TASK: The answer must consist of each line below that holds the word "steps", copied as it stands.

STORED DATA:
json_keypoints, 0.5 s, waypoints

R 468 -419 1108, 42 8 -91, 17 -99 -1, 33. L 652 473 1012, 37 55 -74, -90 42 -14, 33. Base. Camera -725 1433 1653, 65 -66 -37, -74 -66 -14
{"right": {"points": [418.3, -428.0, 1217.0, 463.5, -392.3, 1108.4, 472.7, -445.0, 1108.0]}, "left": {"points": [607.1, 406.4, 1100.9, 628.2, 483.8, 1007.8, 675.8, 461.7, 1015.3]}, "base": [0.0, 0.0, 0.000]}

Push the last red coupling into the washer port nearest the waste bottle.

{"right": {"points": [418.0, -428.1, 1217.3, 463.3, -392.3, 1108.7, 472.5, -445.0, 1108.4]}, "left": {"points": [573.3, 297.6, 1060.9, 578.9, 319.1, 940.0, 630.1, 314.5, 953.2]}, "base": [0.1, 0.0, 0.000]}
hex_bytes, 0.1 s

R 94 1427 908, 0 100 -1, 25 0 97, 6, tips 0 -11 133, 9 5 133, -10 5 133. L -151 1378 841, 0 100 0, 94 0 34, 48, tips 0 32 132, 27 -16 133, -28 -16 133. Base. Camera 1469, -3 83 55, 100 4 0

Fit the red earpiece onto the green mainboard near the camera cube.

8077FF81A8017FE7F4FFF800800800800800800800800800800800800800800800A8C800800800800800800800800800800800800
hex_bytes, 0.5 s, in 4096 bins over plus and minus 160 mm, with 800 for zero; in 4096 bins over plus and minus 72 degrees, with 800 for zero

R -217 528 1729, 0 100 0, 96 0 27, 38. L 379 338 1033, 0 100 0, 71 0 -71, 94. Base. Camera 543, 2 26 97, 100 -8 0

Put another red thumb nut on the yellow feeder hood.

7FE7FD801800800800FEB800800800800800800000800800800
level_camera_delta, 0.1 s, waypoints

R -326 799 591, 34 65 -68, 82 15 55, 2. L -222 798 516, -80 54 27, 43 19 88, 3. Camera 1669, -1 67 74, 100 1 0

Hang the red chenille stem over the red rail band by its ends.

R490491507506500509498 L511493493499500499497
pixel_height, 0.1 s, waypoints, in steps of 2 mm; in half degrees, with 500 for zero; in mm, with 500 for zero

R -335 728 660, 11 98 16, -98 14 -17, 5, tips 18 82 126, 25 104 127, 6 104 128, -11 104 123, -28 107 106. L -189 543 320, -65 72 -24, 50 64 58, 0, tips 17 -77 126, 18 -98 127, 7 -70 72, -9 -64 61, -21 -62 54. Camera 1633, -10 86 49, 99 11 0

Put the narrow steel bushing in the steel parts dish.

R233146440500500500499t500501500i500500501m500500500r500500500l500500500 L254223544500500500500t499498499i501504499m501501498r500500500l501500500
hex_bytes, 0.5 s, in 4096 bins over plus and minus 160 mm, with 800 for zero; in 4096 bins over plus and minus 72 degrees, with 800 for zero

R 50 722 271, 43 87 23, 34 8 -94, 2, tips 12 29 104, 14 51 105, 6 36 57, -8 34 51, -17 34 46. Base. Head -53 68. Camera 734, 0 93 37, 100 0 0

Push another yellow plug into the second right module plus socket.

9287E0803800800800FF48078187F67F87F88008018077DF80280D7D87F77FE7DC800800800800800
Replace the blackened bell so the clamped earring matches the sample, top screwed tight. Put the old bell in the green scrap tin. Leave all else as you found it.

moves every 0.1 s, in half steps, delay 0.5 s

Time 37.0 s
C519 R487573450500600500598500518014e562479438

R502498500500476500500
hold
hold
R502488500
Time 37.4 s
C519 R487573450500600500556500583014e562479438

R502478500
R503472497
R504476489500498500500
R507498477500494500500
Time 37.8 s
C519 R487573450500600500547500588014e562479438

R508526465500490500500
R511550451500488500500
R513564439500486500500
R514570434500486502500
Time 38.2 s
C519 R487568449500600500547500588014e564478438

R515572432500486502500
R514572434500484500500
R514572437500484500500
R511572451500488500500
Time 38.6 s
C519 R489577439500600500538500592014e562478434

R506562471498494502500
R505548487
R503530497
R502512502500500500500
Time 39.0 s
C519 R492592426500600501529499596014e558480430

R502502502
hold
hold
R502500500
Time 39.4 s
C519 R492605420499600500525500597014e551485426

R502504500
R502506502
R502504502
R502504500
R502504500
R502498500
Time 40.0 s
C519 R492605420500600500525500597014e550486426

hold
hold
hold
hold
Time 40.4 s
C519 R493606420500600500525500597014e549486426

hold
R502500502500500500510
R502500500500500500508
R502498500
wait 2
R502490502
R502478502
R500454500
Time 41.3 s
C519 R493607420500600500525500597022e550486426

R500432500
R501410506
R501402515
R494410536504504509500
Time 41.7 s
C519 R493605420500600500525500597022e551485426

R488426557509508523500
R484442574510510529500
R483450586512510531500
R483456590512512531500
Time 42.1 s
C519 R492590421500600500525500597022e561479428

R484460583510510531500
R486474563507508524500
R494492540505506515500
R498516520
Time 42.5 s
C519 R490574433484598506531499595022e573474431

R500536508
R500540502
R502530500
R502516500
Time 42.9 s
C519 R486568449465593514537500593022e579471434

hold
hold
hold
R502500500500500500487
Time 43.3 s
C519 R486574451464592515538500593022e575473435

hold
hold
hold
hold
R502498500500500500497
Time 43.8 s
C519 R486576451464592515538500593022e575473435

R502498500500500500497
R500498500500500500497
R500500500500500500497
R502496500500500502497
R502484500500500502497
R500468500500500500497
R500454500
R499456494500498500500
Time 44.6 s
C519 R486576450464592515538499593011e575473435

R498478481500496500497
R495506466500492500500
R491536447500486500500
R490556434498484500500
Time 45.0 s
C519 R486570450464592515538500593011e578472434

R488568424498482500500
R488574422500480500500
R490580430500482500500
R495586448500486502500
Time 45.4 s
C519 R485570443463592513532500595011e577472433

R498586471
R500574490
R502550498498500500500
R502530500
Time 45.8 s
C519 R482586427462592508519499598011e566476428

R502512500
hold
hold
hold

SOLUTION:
pixel_height, 0.1 s, waypoints, in steps of 2 mm; in half degrees, with 500 for zero; in mm, with 500 for zero
moves every 0.1 s, in half steps, delay 0.5 s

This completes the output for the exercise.